In this first of its kind study, more than 8000 teens who were normal weight and overweight, were tracked until they reached adulthood.  For the normal weight teens, about 1-2% became severely obese.  In those who were already obese, 75% of them continued to be severely obese as they became young adults.

The study demonstrates the need for early interventions like teaching young kids the need for a healthier lifestyle long before they become teenagers.  Small changes like going for a family walk and cutting out soda can make a big difference.

7 steps to a healthier heart

By: Dr. Steve Salvatore, Co-Owner of The Academy

Here’s seven steps that can improve your heart health and save your life.  Experts say that simple lifestyle changes can prevent you from having a heart attack.  These seven steps include:

  1. Giving up smoking
  2. Maintaining a normal body mass index (BMI)
  3. Getting regular exercise
  4. Eating a healthy diet
  5. Controlling your cholesterol
  6. Controlling your blood pressure
  7. Controlling your blood sugar

These are all things you probably already know, but are you doing them?  The reality is most Americans are falling short.  In this study by the American Heart Association, only 29% of the U.S. had four or more ideal healthy factors.  The difference can literally save your life.  Just by meeting five or more of the healthy factors, you can decrease your chances of dying by 55%.
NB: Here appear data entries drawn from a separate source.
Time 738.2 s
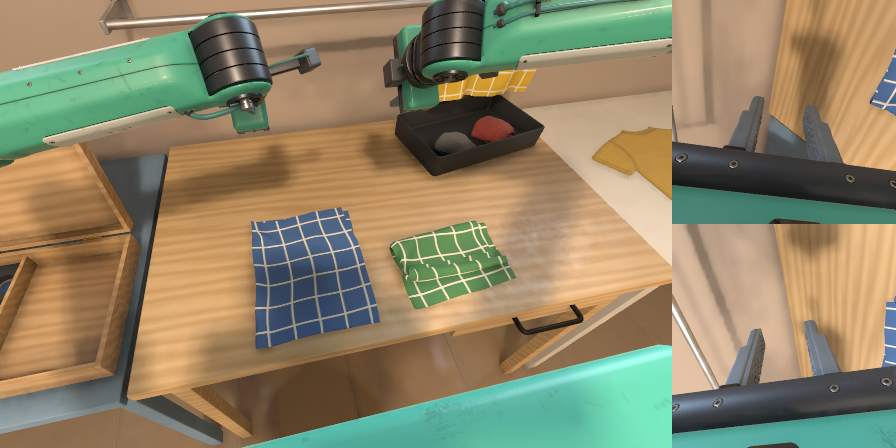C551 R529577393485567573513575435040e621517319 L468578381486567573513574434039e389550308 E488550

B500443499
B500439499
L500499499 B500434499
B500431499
She works ‘too’ hard for her money?

By: Dr. Steve Salvatore, Co-Owner of The Academy

As the song suggests, “She really does work hard for the money.”  A new study maintains that women who have stressful jobs are at greater risk for heart attacks, and may need coronary bypass surgery.  The research presented by the American Heart Association also contends that when women worry about losing their jobs, it can lead to high blood pressure and high cholesterol.  This is a first of its kind study to examine the overall impact of work related stress on women’s health.  Previous studies have only focused on the effects on men, and yes, they are at greater risk as well.
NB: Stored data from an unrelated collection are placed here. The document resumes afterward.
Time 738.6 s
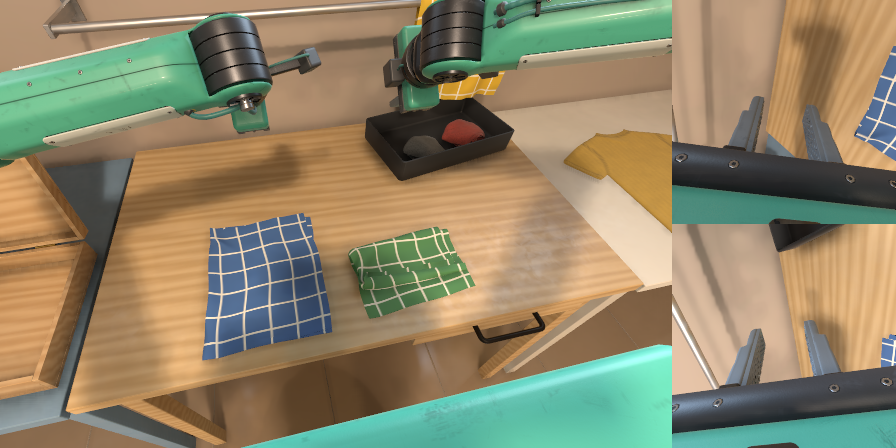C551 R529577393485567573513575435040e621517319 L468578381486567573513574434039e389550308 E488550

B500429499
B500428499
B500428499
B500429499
Americans are fatter than ever

By: Dr. Steve Salvatore, Co-Owner of The Academy

There’s no doubt about it…Americans are fatter than ever.  By some estimates as many as a third of all adult Americans are overweight.  Being overweight is not just an esthetic problem.  It greatly increases your risk of serious diseases like high blood pressure, stroke, heart disease, cancer and diabetes.  Unfotunately, Type 2 diabetes goes hand in hand with obesity; and as more Americans become obese, they also become diabetic.  That puts you at risk for a whole host of diseases and conditions because diabetes can harm literally every organ system in the human body.
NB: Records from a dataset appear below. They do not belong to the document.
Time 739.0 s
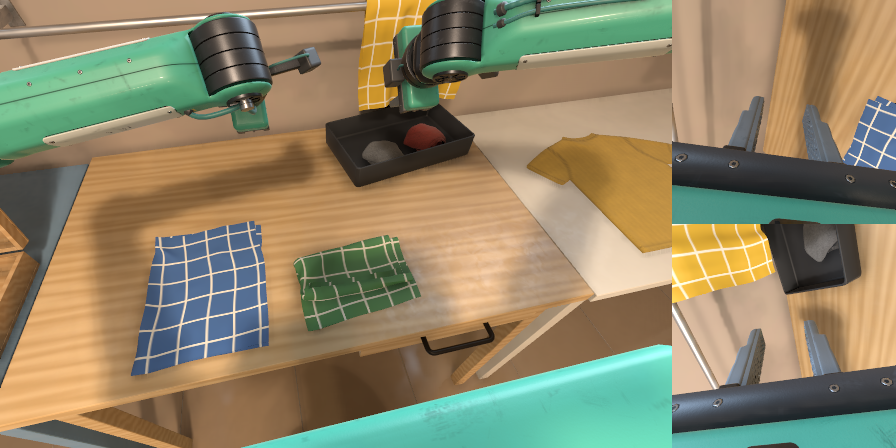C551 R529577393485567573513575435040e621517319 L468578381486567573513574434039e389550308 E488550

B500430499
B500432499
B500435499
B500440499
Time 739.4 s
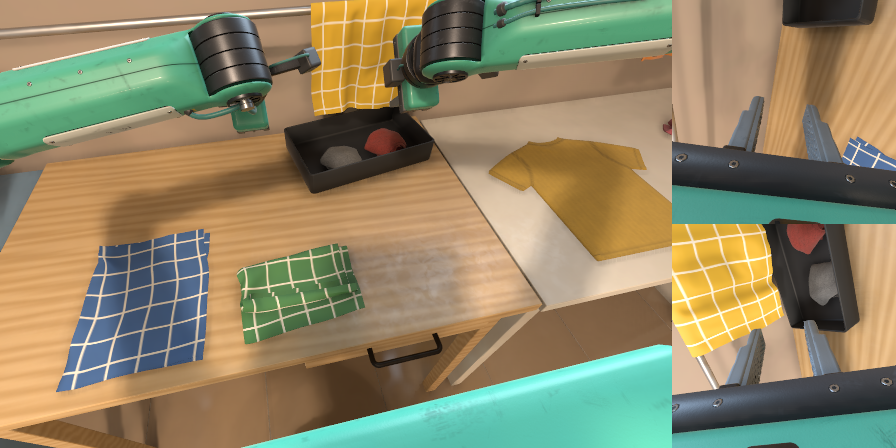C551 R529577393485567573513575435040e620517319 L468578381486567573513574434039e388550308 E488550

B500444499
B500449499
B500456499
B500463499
With Type 2 diabetes you can’t manage your sugar properly because the body either doesn’t make enough insulin or its resistent to the insulin you produce.  Insulin helps maintain normal blood sugar levels.  If left untreated, the consequences can be life threatening.  Researchers have now identified a hormone produced and released by the liver which may contribute to the insulin resistence seen in Type 2 diabetics.  The discovery may offer a new target for the treatment of Type 2 diabetes because studies in mice show that when that hormone production was blocked, insulin resistence improved…hence blood sugar levels went down.

In the meantime, we need to take back control of our bodies and get FIT!  Losing weight can reverse these harmful effects and the diabetes can improve…and even GO AWAY.